Поэт сам есть лишь звено в динамической цепи метаморфоз, а не часть статичной культуры. Он существует лишь в своем стремлении выйти из себя, утвердиться иным.

 

Бинокль в стихотворении и есть орудие такого преображения, когда зоркость превращается в прозорливость, как по отношению к будущему, так и по отношению к прошлому. В записных книжках к «Литературному портрету Дарвина» Мандельштам помечает:

 

Глаз натуралиста обладает, как у хищной птицы, способностью к аккомодации. То он превращается в дальнобойный военный бинокль, то в чечевичную лупу ювелира.

 

Подобная способность к "аккомодации", как чудесная оптика, дает возможность поэтам видеть-помнить все времена. Мандельштам любил и часто цитировал строки Блока:

 

Мы помним всё – парижских улиц ад,   

И венецьянские прохлады,

Лимонных рощ далекий аромат,

И Кельна дымные громады...

 

Эта способность восхищает его у Данте: "У Данта была зрительная аккомодация хищных птиц".

 

Вот почему Одиссева речь, выпуклая, как чечевица зажигательного стекла[35], обратима и к войне греков с персами, и к открытию Америки Колумбом, и к дерзким опытам Парацельса, и к всемирной империи Карла Пятого. Песнь двадцать шестая <…> прекрасно вводит нас в анатомию дантовского глаза, столь естественно приспособленного лишь для вскрытия самой структуры будущего времени[36].

 

      Полагаю, что хищные птицы небесные, птицы-провидцы, обладающие ростовщическою силой зренья, пронизывающего время, они же владыки мира, встречи с коими на вершинах гор ожидает лирический герой, это великие поэты, такие, как Данте – именно в такой компании чает Мандельштам оказаться, именно такого преображения жаждет, такого зрения чает. О Волошине он написал, что только "спец в делах зоркости – мог так удачно выбрать место для своего погребения"[37]...

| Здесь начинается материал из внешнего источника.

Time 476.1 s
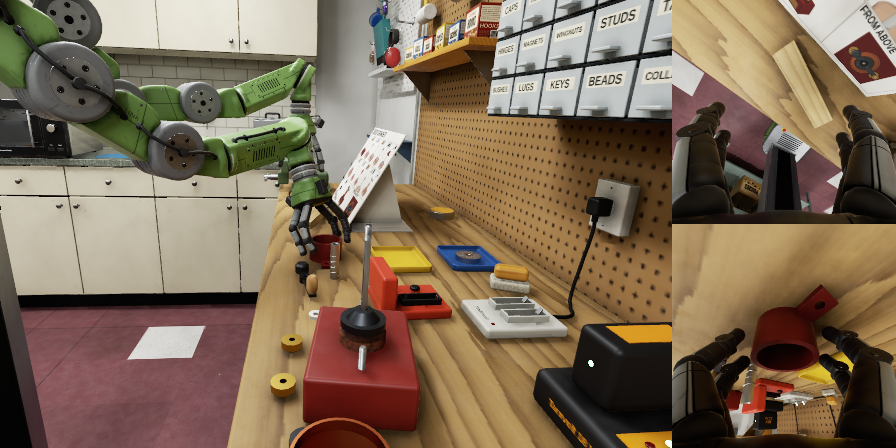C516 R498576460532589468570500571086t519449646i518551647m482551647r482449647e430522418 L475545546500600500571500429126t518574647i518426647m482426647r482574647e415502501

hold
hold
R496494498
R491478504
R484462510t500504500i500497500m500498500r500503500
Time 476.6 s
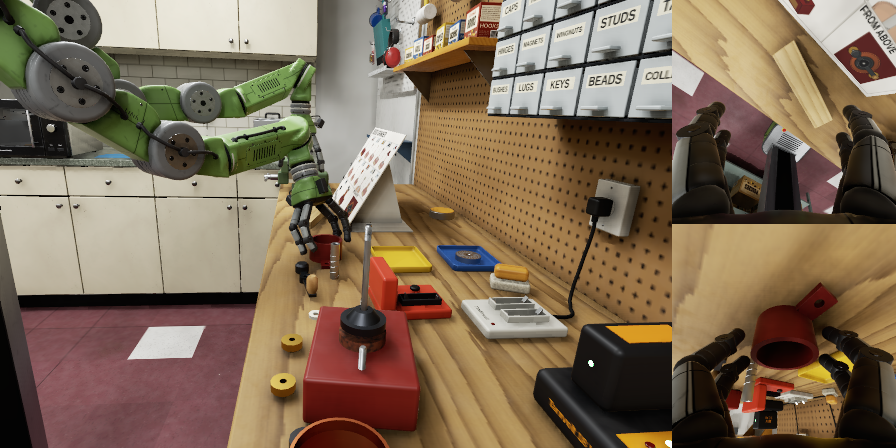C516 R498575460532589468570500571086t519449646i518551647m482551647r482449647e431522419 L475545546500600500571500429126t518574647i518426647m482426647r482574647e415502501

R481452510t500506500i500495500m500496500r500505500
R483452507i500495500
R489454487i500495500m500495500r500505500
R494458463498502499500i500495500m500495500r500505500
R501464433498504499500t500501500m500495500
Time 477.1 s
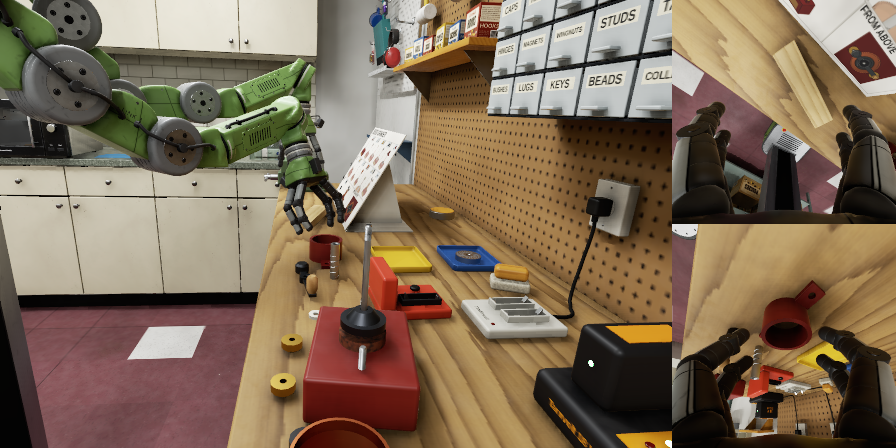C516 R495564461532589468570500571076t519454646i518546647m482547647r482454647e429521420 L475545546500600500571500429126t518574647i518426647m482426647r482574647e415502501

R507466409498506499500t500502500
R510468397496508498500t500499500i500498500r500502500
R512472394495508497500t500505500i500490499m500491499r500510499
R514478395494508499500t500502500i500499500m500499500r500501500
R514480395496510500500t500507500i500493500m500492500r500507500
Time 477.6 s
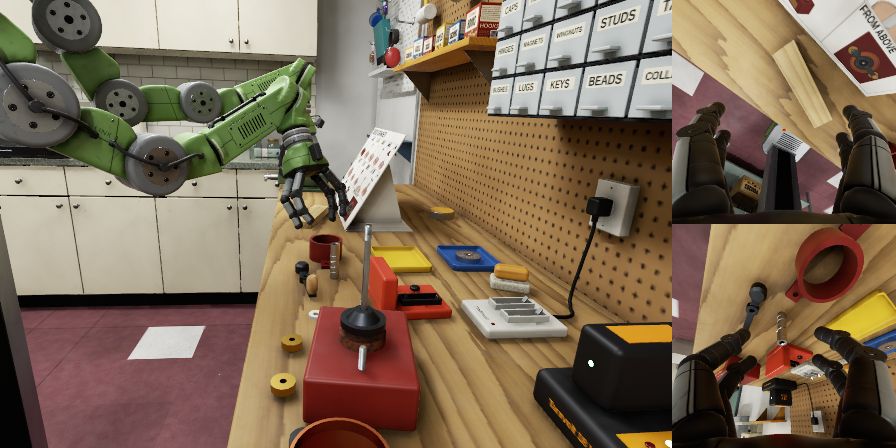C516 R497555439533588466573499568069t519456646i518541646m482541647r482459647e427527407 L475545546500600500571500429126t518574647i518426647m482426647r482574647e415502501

      Образ поэтов-владык мира был близок Новалису, о чем пишет в своей ранней работе "Немецкий романтизм и современная мистика" Виктор Жирмунский, цитируя "Фрагменты" немецкого поэта и мыслителя:

миф об Орфее и Арионе, о поэтах, управлявших миром по воле своей, не сказка; что он основан на утраченном нами сознании связи всего существующего; восстановив это сознание, увидев эту связь, мы овладеем миром; сознав себя частью мира, мы будем царить над целым, как будто новые органы — миллионы рук протянутся от нас через все мироздание

Жирмунский был приятель, ровесник и однокашник Мандельштама по Петербургскому университету, и Мандельштам наверняка был знаком с этой работой. А его самого назвала орлом Цветаева: "На страшный полет крещу вас:/ − Лети, молодой орел!"[38] Удивительно, что уже в одном из ранних стихотворений поэт представляет себе подобное преображение: пресмыкающегося и извивающегося на брюхе – в орла.

 

В самом себе, как змей, таясь,

Вокруг себя, как плющ, виясь, —

Я подымаюсь над собою:

Себя хочу, к себе лечу,

Крылами темными плещу,

Расширенными над водою;

И, как испуганный орел,

Вернувшись, больше не нашел

Гнезда, сорвавшегося в бездну, —

Омоюсь молнии огнем

И, заклиная тяжкий гром,

В холодном облаке исчезну!

Август 1910, ‹Берлин›

Здесь даже предугаданы атрибуты Зевеса из будущей "Канцоны": молнии, гром, облака (как у М. Кузмина: "Одна нога – на облаке, другая на другом"[39]). И тут как тут – страх возвращения: не найти по возвращении покинутого гнезда…

 

7.  "Канцона" и "Грифельная ода"

 Есть еще одно косвенное подтверждение того, что орлы вокруг Зевеса – поэты, и среди них Мандельштам видит себя: это связь "Канцоны" с "Грифельной одой". Тема оды: творчество поэта подобно сотворению мира – каждый миг заново. И в этом проявлении божественных сил участвуют те же персонажи, что и в "Канцоне" ("коршуны" и "стервятники"), используются те же "инструменты" (молнии, стрелы).  Новое является из хаоса ночи, во время грозы, при разрядах молний, когда "ночь-коршунница несет горящий мел и грифель кормит". "Грифельные визги" сравниваются с молниями ("горящий мел"), и поэт говорит о себе: "ломаю ночь, горящий мел,/для твердой записи мгновенной./Меняю шум на пенье стрел…"

 

Ночь, золотой твой кипяток

Стервятника ошпарил горло

И ястребиный твой желток

Глядит из каменного жерла[40].

 

Не забыто и условие творчества – память:

 

Твои ли, память, голоса

Учительствуют, ночь ломая,

Бросая грифели лесам,

Из птичьих клювов вырывая…

 

И она тоже названа "хищницей" (в одном из вариантов: "О память, хищница моя…"). М. Гаспаров в своем классическом разборе "Грифельной оды" также отмечает, что тема памяти главная в "Грифельной оде": "потом, в 1930-е годы, … станет у Мандельштама главной — от «Армении» и «Канцоны» до «Разговора о Данте».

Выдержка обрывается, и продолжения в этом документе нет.